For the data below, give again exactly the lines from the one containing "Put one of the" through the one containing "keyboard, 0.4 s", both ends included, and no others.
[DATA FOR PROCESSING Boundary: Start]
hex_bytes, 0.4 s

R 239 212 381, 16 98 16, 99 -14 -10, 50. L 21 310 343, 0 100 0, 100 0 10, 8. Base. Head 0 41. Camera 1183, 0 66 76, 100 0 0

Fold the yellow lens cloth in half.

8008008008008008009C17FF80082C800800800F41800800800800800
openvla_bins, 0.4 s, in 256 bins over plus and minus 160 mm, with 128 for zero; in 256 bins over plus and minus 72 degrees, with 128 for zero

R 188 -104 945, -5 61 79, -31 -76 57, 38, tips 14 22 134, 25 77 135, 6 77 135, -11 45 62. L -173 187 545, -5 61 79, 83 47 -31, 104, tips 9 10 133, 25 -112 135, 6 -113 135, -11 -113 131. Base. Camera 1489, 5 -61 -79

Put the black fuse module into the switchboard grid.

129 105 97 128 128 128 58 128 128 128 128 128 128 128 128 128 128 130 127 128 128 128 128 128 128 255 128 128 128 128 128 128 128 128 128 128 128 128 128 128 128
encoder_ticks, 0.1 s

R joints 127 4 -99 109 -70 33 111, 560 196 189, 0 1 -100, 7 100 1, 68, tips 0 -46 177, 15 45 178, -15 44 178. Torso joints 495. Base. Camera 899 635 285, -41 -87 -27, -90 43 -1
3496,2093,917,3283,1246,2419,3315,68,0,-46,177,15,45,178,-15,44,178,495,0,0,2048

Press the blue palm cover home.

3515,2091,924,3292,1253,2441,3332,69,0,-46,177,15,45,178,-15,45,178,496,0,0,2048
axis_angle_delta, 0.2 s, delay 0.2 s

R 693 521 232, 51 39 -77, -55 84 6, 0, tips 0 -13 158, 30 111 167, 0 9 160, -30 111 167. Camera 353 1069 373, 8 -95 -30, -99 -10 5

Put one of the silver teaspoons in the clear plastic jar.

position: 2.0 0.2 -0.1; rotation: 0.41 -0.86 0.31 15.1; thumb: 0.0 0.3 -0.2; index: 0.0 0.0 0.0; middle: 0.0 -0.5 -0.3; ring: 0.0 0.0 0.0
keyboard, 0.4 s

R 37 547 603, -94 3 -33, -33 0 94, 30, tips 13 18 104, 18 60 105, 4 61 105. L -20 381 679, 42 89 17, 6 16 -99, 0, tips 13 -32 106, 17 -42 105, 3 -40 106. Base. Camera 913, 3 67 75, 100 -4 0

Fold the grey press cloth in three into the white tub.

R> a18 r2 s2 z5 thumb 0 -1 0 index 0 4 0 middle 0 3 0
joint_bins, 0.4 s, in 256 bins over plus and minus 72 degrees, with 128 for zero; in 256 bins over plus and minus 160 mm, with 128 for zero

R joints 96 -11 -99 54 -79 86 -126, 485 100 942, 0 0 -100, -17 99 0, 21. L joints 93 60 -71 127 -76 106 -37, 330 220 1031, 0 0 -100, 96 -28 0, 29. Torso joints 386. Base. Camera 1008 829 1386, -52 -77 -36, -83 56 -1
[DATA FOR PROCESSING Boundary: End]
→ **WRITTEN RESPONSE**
Put one of the silver teaspoons in the clear plastic jar.

position: 2.0 0.2 -0.1; rotation: 0.41 -0.86 0.31 15.1; thumb: 0.0 0.3 -0.2; index: 0.0 0.0 0.0; middle: 0.0 -0.5 -0.3; ring: 0.0 0.0 0.0
keyboard, 0.4 s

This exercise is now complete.